I worked in conventional medicine for 10+ years as a registered dietitian, before I received the life threatening diagnosis of Leukemia. At the time, the only hope for Leukemia victims was a bone marrow transplant with an 80% mortality rate. My daughter was 5 years old at the time, and I refused to leave the planet so early in her and my life. I chose MD Anderson Cancer Center in Houston, Texas, for my care. Little did I know, this would be a very frequent trip for many months and years to come. When I met with Dr. G, he gave me the “bad” news, that I would have only about 2 1/2 to 3 years to live unless I had a successful bone marrow transplant. He then began the process of genetically testing my large Italian family, for possible donors of bone marrow.
My Transplant doctor found, that in my large family, there was no genetic match for a transplant. From here, he began a search in the transplant registry. After a 6 month, he found a genetic match with a gentleman in Europe. I was excited and anxious for a decision. I wanted this to happen. I thought this would be my “new lease on life”. I find it interesting though, how emotional life moments factor into things, even logical, rational things. Dr. G had just had a baby several weeks before my case for a transplant was presented to the board. My case was not approved for the transplant, due to the even high mortality rate. I was dismayed, disappointed and sad. They were considering the young age of my daughter; 5 years old.

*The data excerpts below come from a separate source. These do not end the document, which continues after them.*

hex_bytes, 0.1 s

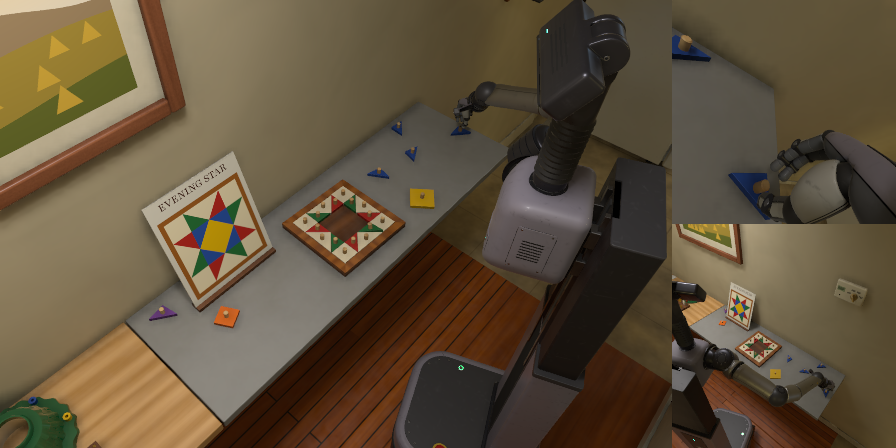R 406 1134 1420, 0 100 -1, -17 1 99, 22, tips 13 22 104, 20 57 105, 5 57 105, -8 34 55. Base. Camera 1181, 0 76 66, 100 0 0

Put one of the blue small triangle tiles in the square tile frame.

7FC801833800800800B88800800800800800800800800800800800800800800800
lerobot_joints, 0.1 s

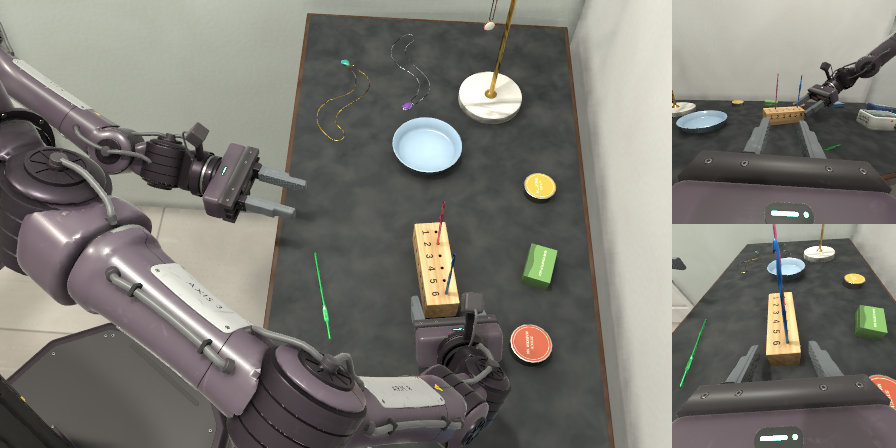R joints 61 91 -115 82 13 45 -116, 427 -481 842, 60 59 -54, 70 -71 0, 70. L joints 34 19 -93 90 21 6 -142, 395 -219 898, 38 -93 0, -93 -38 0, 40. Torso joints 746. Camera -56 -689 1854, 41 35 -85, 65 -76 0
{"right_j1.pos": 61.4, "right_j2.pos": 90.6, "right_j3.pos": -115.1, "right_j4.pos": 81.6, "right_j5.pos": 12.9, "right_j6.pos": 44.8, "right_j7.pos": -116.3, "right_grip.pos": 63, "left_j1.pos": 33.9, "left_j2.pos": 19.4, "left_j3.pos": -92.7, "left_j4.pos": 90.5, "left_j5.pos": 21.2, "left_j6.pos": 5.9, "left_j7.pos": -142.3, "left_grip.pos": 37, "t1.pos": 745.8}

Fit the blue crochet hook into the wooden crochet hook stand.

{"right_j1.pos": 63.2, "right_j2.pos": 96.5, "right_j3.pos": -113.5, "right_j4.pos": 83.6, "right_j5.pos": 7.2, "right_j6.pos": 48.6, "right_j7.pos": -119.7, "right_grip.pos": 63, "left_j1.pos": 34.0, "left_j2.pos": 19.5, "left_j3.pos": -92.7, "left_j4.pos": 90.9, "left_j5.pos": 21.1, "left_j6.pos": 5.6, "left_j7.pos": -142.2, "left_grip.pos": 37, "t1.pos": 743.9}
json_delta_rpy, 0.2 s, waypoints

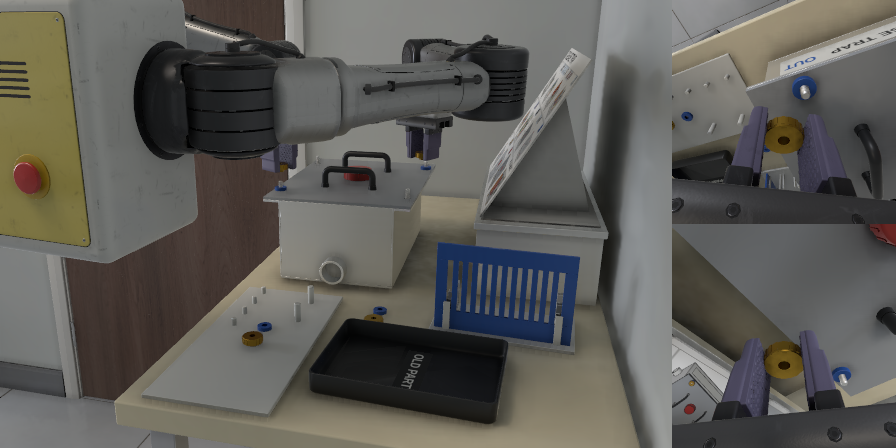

My transplant doctor sent me over Dr. K who was running a clinical trial with a new chemotherapy. Dr K decided I was a canditate. I was admitted to the study, and started the trial immediatelly. I was put on a chemotherapy pump every 28 days for almost 2 years. I had to fly to Texas every 3 months for checkups.The trial drug placed me into remission within a short time.I was happy until the drug stopped working and negatively affecting my thyroid and kidneys. I was sent home with no drugs, and no options at the time.
Out of remission, Dr. K called to recruit me for another experimental drug. This time it was an injectible.
I had to inject myself nightly before bed. If I was lucky, I would be asleep before I got sick. I was on this injectable for 18 months, put into remission once again, while thinking this would be the one!
In September 1999, I was sent home again, out of remission and told “to see how long I can live”. My doctors told me, “if only I could stay alive long enough, technology was changing so fast,’ they’ will come up with something.” That was not comforting to me. Once home, I was determined to find “something” out there . There were no email groups like there are today, only message boards. I was a member of several leukemia message boards, and on the message boards there was beginning to be chatter, about a lone doc, doing research on my type of leukemia in Oregon. I dug a little deeper. I called his research lab and they told me that a phase II clinical trial was starting at 3 different locations in the US, and MD Anderson was one of them. I called my leukemia doc and asked him about it. He confirmed that the study was starting in December, but I was not a candidate because I had not failed interferon, which was considered first line therapy at the time. Well, in my unconventional wisdom, I decided that these were very arbitrary guidelines, so I did what any strong-willed, determined woman would do, I stretched the truth a little, and got in the study!
Thank God I did, because friends I knew from message boards were dying. I was very sad and happy at the same time. I entered the study having no idea what would happen. But having been in 2 studies already, and not having any hopes, I decided to go for it.
In June of 2,000, I went into remission. I am still in remission today! I continued the research in cancer nutrition and wellness that I had started, when I was diagnosed. Originally the research had been aimed at helping myself to survive. Now, things were shifting in my life. I had to concentrate on getting stronger after 4 years of chemotherapy. As my strength increased, I started to work with patients/clients again. I used the knowledge I had gained from my research, my experience, my growth during my cancer journey.
During this time, a new way of practicing nutrition was emerging; Integrative and Functional Medicine Nutrition. Once I learned about it, I realized this was my new way to practice nutrition and wellness. At that time, I met a physician who mentored me in Functional medicine. (even though it didn’t have a name at the time) It was an entirely new paradigm of how to work with health conditions;working with the individual as a whole system, instead of treating each symptom separately. I have gone on to do post graduate studies in the field, along with many workshops, seminars, and in Wellness coaching. Today, when I work with someone, I put it all together.